Двор также имел свои украшения. В одном углу стояла пузатая, как бочка, голубятня значительных размеров и с ярко выраженной округлостью, пропорциями своими и очертаниями напоминавшая любопытное здание, известное под названием Артуровой Печи, которое свело бы с ума всех английских любителей древности, если бы почтенный владелец не снес его для починки соседней плотины. Эта голубятня, или колумбарий, как величал ее хозяин, была немалым подспорьем для шотландского лэрда{85} того времени и пополняла его скудные доходы контрибуциями, взимавшимися с ферм крылатыми фуражирами, между тем как принудительный набор среди этих последних служил для обогащения его стола.
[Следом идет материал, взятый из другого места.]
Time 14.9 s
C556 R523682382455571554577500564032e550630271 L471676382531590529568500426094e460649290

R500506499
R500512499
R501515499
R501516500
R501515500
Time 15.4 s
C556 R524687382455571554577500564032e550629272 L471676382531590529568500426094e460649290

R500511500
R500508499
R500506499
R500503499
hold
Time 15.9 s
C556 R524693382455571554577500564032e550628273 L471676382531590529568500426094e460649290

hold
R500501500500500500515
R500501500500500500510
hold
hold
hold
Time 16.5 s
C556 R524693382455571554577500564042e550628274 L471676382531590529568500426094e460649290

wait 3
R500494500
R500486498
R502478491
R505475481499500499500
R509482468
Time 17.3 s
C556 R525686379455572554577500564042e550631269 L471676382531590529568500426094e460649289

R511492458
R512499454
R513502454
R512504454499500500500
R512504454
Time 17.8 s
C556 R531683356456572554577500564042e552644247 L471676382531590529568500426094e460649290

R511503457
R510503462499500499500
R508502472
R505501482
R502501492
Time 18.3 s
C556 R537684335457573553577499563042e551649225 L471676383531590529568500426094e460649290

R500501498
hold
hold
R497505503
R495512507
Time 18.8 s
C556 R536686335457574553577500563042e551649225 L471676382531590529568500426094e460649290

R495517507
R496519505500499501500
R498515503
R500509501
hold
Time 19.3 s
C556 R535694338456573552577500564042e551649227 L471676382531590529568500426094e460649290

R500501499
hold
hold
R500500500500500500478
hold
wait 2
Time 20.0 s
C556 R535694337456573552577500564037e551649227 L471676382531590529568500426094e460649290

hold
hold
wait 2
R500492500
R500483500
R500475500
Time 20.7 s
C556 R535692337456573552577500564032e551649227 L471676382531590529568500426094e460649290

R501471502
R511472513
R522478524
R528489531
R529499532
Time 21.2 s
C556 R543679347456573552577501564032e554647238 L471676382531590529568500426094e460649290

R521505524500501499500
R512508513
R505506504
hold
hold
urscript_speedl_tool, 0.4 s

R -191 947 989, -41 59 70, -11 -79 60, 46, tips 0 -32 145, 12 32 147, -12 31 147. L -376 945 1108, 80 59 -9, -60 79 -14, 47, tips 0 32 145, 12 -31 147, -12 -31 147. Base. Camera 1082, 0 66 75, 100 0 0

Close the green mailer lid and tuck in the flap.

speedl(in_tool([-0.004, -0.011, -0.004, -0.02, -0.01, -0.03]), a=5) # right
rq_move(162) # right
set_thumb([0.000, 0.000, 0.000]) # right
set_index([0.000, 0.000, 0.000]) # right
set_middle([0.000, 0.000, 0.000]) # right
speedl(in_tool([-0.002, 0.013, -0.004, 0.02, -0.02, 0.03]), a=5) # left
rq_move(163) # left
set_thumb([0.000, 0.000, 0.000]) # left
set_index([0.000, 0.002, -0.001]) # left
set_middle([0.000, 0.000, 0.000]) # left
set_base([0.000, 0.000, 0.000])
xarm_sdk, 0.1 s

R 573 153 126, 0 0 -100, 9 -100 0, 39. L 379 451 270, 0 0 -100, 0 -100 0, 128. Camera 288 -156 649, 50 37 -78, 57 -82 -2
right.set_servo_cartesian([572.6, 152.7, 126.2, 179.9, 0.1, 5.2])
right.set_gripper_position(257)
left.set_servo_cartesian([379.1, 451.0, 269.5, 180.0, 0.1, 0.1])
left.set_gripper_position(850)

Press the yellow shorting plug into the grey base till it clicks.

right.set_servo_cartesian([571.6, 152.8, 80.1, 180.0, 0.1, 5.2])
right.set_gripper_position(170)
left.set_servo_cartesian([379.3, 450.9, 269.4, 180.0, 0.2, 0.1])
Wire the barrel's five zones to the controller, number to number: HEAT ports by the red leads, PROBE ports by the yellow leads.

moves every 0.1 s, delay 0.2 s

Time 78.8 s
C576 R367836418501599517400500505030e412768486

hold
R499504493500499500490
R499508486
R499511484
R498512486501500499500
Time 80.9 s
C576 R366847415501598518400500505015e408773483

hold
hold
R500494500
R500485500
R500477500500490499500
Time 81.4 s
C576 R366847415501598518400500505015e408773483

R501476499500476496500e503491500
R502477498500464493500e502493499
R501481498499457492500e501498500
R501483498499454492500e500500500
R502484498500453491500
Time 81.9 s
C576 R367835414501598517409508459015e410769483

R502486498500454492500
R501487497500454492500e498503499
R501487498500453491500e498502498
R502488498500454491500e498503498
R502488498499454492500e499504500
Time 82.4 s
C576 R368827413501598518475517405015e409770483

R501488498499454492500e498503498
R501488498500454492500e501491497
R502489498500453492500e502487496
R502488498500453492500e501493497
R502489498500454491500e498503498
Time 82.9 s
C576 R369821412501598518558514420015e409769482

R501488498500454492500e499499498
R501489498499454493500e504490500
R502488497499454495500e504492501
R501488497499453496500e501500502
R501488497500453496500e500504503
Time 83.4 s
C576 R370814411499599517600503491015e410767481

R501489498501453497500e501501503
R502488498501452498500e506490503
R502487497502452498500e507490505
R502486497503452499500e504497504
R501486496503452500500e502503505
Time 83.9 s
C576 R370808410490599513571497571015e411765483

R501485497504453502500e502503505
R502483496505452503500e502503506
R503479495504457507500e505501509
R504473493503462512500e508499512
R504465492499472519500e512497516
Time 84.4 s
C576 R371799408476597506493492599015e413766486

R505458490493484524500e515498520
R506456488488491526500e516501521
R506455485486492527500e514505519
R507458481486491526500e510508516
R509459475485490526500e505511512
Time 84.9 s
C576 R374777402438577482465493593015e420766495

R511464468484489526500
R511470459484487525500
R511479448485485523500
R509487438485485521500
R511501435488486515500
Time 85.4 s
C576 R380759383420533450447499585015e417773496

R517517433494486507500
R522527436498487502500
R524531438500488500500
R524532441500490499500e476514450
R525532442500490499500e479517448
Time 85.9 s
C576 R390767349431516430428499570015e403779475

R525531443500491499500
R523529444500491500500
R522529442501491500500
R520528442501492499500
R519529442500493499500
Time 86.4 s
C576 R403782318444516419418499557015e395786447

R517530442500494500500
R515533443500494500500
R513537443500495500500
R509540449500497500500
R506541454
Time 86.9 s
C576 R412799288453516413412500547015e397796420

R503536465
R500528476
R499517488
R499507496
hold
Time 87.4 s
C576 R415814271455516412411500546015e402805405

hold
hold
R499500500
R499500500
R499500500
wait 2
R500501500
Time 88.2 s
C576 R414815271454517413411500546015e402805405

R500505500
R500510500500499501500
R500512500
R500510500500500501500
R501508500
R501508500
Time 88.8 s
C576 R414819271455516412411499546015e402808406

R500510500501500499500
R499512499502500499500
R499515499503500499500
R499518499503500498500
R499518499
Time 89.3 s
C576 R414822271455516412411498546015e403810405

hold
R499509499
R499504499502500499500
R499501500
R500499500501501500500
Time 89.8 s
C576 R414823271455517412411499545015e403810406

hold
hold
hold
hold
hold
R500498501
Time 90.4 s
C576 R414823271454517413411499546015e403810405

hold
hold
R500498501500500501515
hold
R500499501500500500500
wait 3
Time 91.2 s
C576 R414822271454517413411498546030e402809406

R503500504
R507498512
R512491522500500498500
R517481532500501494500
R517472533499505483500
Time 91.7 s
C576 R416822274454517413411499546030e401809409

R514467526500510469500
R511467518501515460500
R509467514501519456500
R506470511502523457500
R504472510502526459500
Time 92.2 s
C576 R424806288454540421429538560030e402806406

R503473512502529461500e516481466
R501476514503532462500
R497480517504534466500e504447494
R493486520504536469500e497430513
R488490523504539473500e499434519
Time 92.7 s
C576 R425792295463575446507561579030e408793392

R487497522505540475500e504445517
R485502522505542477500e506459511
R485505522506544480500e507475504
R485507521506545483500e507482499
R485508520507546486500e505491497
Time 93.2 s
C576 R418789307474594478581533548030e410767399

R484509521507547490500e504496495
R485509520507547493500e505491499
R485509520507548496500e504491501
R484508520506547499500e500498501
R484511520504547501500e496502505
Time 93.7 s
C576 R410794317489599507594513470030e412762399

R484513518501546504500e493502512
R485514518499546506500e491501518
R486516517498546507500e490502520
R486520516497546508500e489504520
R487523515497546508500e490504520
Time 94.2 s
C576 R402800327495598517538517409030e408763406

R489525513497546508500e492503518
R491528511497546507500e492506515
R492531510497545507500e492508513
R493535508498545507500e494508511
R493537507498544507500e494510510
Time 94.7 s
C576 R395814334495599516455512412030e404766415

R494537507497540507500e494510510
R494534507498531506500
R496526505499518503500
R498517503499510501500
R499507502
В другом углу двора красовался фонтан в виде огромного, высеченного из камня медведя, склонившегося над большим каменным бассейном, в который он изрыгал воду. Это произведение почиталось чудом искусства на десять миль в округе. Не следует забывать, что всевозможные медведи – поменьше и побольше, во весь рост и по пояс – были изображены над окнами, по углам фронтонов, на концах водосточных труб, наконец, подпирали башенку, причем под каждой гиперборейской фигурой{86} был начертан родовой девиз: «Берегись медведя!» Двор был просторный, хорошо вымощенный и безупречно чистый; надо полагать, из него существовал еще и другой выход для уборки мусора и навоза. Кругом царили тишина и безмолвие, фонтан непрерывно плескал; все в этой картине поддерживало вызванный в воображении Уэверли образ монашеского уединения – но здесь я попрошу разрешения закончить это описание неживой природы[12].